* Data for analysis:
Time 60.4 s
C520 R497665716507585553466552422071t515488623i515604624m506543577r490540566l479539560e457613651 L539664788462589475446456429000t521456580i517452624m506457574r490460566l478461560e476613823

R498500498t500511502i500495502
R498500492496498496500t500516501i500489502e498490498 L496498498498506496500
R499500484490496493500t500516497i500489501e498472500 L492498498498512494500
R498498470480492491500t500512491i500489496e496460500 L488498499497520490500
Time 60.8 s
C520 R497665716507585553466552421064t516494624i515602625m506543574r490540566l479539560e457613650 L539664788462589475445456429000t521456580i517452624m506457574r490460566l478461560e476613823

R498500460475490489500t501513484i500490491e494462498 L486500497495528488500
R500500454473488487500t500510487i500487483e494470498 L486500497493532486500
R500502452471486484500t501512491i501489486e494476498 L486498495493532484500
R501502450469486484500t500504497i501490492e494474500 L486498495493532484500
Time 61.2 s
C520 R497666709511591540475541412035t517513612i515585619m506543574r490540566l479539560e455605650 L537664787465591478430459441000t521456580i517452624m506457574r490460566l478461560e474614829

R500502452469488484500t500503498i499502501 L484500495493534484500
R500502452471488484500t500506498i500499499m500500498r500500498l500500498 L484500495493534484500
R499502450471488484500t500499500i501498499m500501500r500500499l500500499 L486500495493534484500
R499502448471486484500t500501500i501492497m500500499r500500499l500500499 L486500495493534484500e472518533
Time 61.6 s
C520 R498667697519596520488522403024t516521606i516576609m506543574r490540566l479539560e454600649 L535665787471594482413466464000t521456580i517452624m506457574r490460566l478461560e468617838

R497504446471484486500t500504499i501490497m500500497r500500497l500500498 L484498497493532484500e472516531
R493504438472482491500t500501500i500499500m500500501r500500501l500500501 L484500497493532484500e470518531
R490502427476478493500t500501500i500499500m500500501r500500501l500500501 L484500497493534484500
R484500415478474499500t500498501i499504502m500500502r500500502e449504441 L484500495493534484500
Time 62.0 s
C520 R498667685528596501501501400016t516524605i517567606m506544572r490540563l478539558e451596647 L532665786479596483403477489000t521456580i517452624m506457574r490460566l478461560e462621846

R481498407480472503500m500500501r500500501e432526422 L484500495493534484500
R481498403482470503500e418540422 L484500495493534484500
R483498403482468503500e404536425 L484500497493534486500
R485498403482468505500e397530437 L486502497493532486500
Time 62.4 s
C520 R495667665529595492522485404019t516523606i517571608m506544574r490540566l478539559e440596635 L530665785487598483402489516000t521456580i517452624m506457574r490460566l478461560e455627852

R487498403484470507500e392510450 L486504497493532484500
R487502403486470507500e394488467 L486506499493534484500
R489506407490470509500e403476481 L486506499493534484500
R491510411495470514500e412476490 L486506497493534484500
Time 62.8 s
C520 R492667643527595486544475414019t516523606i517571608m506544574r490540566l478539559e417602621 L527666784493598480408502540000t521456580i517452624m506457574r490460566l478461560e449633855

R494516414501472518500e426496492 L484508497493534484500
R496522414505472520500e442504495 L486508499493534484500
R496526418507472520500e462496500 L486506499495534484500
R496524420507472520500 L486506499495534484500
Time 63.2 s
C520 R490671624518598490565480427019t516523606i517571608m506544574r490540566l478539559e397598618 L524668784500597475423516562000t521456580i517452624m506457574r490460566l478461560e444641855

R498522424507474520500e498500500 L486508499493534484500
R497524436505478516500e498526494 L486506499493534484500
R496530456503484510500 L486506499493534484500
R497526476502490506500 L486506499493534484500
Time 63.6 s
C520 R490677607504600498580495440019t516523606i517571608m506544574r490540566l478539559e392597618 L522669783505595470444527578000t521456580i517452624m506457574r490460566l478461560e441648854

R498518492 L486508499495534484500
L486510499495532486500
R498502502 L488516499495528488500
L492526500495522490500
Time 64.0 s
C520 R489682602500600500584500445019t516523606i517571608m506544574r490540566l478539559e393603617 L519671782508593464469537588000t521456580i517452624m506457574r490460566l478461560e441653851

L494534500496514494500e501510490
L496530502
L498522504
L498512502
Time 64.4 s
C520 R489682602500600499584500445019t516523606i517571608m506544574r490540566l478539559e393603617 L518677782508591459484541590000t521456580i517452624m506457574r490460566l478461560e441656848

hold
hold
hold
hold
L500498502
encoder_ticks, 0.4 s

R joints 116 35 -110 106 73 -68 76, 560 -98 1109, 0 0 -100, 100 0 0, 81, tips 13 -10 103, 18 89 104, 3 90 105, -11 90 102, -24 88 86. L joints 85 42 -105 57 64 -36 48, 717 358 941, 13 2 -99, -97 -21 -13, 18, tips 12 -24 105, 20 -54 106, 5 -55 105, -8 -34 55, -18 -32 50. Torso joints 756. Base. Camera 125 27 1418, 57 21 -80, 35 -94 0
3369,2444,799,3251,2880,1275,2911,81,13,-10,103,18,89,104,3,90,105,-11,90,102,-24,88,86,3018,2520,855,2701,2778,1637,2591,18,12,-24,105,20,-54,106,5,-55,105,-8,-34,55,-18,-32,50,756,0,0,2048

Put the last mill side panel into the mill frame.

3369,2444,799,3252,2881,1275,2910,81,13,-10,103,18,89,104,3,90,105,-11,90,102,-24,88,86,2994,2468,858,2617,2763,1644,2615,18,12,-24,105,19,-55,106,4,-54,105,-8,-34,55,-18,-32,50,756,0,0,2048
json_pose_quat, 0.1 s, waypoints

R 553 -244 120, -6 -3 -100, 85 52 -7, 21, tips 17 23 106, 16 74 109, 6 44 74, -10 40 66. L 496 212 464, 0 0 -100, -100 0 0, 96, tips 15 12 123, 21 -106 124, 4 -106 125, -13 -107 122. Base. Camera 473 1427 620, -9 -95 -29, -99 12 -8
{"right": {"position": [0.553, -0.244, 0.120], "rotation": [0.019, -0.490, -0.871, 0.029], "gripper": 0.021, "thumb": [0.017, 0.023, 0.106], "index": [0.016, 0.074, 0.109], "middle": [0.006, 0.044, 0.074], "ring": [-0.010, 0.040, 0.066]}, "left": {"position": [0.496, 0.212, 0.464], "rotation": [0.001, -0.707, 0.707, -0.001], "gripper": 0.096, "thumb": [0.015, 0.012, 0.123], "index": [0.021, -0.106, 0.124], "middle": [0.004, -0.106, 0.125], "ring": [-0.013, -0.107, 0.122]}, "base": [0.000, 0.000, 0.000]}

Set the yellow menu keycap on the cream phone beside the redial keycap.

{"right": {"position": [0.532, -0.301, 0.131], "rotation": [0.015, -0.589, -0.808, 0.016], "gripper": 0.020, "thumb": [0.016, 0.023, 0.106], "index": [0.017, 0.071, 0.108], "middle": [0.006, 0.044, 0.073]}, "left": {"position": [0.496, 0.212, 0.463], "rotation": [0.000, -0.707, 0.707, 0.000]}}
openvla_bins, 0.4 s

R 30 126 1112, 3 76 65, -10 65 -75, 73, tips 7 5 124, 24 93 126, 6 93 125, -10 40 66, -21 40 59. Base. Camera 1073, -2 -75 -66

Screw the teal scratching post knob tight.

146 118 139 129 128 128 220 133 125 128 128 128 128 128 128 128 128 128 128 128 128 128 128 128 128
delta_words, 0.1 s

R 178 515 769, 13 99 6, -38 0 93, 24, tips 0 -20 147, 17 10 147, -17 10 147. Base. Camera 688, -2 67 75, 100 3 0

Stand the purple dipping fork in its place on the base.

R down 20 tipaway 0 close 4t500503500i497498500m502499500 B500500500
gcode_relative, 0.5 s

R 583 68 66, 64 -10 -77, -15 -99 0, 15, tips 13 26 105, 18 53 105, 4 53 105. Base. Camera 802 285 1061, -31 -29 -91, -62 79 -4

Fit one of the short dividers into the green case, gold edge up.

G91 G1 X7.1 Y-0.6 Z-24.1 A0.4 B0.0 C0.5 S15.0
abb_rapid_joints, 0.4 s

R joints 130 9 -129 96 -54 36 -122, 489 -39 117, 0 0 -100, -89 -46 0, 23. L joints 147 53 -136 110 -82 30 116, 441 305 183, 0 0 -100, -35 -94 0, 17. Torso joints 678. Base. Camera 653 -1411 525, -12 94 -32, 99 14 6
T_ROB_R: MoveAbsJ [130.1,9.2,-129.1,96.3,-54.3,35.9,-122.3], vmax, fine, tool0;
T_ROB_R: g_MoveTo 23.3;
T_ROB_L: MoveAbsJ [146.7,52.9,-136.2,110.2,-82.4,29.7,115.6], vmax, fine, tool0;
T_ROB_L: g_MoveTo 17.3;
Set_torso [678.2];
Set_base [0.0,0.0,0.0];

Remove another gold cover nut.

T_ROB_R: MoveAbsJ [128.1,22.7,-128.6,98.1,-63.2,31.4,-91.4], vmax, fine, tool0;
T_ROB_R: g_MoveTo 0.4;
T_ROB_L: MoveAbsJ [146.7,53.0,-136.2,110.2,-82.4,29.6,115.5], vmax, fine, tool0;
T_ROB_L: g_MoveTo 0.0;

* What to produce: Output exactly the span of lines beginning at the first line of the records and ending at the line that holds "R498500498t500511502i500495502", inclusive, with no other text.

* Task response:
Time 60.4 s
C520 R497665716507585553466552422071t515488623i515604624m506543577r490540566l479539560e457613651 L539664788462589475446456429000t521456580i517452624m506457574r490460566l478461560e476613823

R498500498t500511502i500495502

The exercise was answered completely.